For the second consecutive year, congregations across the United States are being encouraged to dedicate a Shabbat in April to reconnecting with Jews in the former Soviet Union.
The NCSJ’s Shabbat of Renewal and Reconnection project calls upon congregations to demonstrate their solidarity with the Jews in the former Soviet Union and to raise awareness of the conditions faced by Soviet Jews.
With a population of about 1.5 million, the former Soviet Union has the world’s third largest Jewish community, according to the NCSJ.
Passover was chosen as the most appropriate time to renew this connection with Jews from the former Soviet Union.
“Traditionally, this is the time we focus on freedom,” said Nate Geller, director of community services and cultural affairs for the NCSJ. “Passover has been associated with liberation and, in a sense, that is what we are talking about here.”
Although conditions have changed in the former Soviet Union in terms of “relatively free emigration” and a “public Jewish communal life,” there is still reason to remain concerned, aware and educated, Geller said.
“There is turmoil and transformation going on there and there needs to be vigilance,” he said. “There is really a shell of fundamental democracy, and the direction, especially in Russia, could be a reversion with regards to the treatment of minorities.”
Geller pointed to the current Russian presidential race – elections are slated for June 16 – as a main reason for concern.
One of the candidates, Ultranationalist Vladimir Zhirinovsky, congratulated U.S. presidential hopeful Pat Buchanan on his victory in the New Hampshire primary. Zhirinovsky also wrote in his congratulatory letter of “this troublesome tribe and how they need their own place,” Geller said, an apparent reference to Jews.

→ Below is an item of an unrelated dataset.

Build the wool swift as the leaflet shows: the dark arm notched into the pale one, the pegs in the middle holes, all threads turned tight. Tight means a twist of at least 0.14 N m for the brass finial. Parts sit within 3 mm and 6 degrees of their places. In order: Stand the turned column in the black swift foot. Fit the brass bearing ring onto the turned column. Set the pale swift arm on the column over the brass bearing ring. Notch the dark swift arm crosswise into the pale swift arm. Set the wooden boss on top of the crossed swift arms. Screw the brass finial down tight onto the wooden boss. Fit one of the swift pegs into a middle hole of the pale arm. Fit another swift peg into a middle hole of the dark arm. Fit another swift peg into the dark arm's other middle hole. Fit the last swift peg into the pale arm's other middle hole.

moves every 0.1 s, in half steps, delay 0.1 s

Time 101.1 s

Another presidential candidate, Gennady Zyuganov, head of the Communist Party in Russia, also spoke of the “inordinate power of the Jewish Diaspora and their economic power,” said Geller. “The Communist influence runs very deep in Russia and certainly in Ukraine and Belarus.”
A recent poll showed Zyuganov in the lead, Yeltsin in second and Zhirinovsky in third.
But another poll put Zhirinovsky in second and Yeltsin in third.
Geller said Passover is a time for American Jews to renew their support of Soviet Jews, and the Shabbat program is “an attempt to inject new energy” into reaffirming that connection.
Among the programs suggested in the package sent by the NCSJ to about 3,000 congregations and rabbis are Shabbat program readings, educational presentations and sermons around Passover themes such as the Exodus and entering Promised Land, from slavery to freedom or assimilation to renewed peoplehood.
The NCSJ also urges families to continue the tradition of a special reading for the middle matzah – of unity – which symbolizes a link to all the Jews in the world, especially those who are oppressed.
“The Haftarah speaks of how the Jews were without the Torah and without the laws and tells the story of finding the Torah. I think it is a metaphor for what is happening in the FSU in terms of re-identifying and reclaiming their Jewish heritage,” Geller said.